Epstein-Barr virus transforms human peripheral B cells into lymphoblastoid cell lines (LCL) that secrete specific antibodies. Our previous studies showed that a monoclonal LCL that secretes a rheumatoid factor expressed activation-induced cytidine deaminase (AID) and displayed an ongoing process of somatic hypermutation (SHM) at a frequency of 1.7×10⁻³ mut/bp in its productively rearranged IgVH gene. The present work shows that SHM similarly affects the nonproductive IgVH allele of the same culture. Sequencing of multiple cDNA clones derived from cellular subclones of the parental culture, showed that both alleles exhibited an ongoing mutational process with mutation rates of 2-3×10⁻5 mut/bp×generation with a high preference for C/G transition mutations and lack of a significant strand bias. About 50% of the mutations were targeted to the underlined C/G bases in the WRCH/DGYW and RCY/RGY hotspot motifs, indicating that they were due to the initial phase of AID activity. Mutations were targeted to the VH alleles and not to the Cµ or to the GAPDH genes. Genealogical trees showed a stepwise accumulation of only 1-3 mutations per branch of the tree.

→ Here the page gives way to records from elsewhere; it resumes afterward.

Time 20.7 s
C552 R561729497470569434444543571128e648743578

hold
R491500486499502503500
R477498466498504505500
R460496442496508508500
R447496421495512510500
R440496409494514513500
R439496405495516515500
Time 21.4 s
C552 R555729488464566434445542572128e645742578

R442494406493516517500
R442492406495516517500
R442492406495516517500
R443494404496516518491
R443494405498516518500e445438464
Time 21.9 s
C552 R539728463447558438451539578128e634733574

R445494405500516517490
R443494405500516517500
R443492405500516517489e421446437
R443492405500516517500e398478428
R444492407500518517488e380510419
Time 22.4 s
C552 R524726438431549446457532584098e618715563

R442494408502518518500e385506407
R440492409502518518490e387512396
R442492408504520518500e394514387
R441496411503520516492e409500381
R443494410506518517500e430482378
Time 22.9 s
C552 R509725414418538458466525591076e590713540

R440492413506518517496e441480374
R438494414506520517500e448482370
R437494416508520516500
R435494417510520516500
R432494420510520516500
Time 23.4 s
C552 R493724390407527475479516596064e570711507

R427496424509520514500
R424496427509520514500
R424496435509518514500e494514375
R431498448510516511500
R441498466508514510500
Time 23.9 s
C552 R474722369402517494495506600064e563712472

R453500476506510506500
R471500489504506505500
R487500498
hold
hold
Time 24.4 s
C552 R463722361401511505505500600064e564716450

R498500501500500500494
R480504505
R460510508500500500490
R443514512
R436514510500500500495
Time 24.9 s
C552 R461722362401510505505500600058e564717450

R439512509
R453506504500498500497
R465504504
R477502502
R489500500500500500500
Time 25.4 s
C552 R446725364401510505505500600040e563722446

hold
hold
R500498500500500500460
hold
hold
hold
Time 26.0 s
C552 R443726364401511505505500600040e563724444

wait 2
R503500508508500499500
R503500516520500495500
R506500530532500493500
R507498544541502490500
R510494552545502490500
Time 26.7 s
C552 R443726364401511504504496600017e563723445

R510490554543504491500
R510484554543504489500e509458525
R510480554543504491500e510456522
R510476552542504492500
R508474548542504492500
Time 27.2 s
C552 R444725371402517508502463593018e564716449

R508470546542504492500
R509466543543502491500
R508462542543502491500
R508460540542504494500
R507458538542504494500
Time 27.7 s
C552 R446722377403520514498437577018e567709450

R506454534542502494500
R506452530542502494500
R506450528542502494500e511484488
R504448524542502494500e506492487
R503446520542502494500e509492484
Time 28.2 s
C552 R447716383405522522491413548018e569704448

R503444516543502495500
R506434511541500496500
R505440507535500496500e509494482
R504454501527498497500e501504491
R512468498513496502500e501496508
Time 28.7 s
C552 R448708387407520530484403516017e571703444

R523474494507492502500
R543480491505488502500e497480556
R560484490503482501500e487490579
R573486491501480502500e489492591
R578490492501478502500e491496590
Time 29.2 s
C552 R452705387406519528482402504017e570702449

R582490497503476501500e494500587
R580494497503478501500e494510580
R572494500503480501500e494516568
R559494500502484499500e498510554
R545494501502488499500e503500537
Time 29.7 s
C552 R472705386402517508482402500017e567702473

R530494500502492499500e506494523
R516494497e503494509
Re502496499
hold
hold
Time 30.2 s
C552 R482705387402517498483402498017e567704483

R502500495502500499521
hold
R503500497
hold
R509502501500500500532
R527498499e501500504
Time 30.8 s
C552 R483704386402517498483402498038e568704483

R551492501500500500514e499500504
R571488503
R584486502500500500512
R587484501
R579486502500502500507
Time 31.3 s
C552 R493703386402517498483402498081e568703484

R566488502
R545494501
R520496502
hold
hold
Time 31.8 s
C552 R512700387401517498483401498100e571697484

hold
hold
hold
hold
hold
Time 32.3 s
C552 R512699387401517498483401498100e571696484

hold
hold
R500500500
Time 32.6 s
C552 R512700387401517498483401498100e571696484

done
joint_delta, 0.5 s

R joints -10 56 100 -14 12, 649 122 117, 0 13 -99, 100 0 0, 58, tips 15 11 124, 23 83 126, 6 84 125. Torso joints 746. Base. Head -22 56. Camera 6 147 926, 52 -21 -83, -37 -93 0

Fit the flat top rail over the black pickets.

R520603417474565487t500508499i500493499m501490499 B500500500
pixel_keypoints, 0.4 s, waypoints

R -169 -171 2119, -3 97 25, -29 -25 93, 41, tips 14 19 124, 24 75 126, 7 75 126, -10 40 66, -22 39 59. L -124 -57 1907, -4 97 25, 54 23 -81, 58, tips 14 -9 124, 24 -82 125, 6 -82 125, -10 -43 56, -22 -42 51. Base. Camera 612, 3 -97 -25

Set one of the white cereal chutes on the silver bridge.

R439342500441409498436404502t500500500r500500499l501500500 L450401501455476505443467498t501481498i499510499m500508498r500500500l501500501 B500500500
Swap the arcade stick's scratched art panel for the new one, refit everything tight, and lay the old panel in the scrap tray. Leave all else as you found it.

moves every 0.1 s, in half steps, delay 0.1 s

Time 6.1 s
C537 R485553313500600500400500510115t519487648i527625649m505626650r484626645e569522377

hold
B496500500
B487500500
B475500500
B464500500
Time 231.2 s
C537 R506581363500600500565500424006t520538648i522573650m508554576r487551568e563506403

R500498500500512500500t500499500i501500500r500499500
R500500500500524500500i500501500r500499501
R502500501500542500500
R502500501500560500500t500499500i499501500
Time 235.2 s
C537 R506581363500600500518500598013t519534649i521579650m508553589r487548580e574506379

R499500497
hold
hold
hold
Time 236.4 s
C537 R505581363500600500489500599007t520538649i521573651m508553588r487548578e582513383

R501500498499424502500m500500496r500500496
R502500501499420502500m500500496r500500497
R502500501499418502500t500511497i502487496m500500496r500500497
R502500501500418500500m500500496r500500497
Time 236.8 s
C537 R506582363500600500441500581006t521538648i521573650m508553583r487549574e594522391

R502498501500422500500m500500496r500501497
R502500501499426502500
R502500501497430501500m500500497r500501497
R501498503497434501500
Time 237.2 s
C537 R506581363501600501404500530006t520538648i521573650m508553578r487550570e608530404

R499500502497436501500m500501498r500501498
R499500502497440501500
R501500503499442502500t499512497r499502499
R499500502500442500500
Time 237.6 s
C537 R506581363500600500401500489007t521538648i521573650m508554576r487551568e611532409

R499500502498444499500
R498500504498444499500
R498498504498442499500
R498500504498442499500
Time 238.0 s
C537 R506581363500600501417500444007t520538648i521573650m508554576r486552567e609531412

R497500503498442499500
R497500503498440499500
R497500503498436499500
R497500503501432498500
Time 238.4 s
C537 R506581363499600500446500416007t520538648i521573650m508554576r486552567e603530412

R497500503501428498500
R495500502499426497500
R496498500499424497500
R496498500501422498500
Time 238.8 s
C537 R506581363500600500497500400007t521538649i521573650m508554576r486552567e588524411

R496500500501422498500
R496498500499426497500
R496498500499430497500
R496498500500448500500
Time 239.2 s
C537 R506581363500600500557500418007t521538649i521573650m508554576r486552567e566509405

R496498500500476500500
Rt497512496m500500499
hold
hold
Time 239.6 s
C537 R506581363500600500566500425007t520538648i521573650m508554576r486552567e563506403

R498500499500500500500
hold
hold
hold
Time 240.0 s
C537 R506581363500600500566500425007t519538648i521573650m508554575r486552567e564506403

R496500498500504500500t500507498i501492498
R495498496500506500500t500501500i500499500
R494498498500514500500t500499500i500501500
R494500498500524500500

Unexpectedly, 27% of all the mutations in the two alleles occurred repeatedly and independently within certain sites (not necessarily the canonical hotspot motifs) in cellular clones belonging to different branches of the lineage tree. Furthermore, some of the mutations seem to arise as recurrent mutational clusters, independently generated in different cellular clones. Statistical analysis showed that it is very unlikely that these clusters were due to random targeting of equally accessible hotspots, indicating the presence of 'hypermutable sites' that generate recurring mutational clusters in the IgVH alleles. Intrinsic hypermutable sites may enhance affinity maturation and generation of effective mutated antibody repertoires against invading pathogens.

Ongoing somatic hypermutation of the rearranged VH but not of the V-lambda gene in EBV-transformed rheumatoid factor-producing lymphoblastoid cell line.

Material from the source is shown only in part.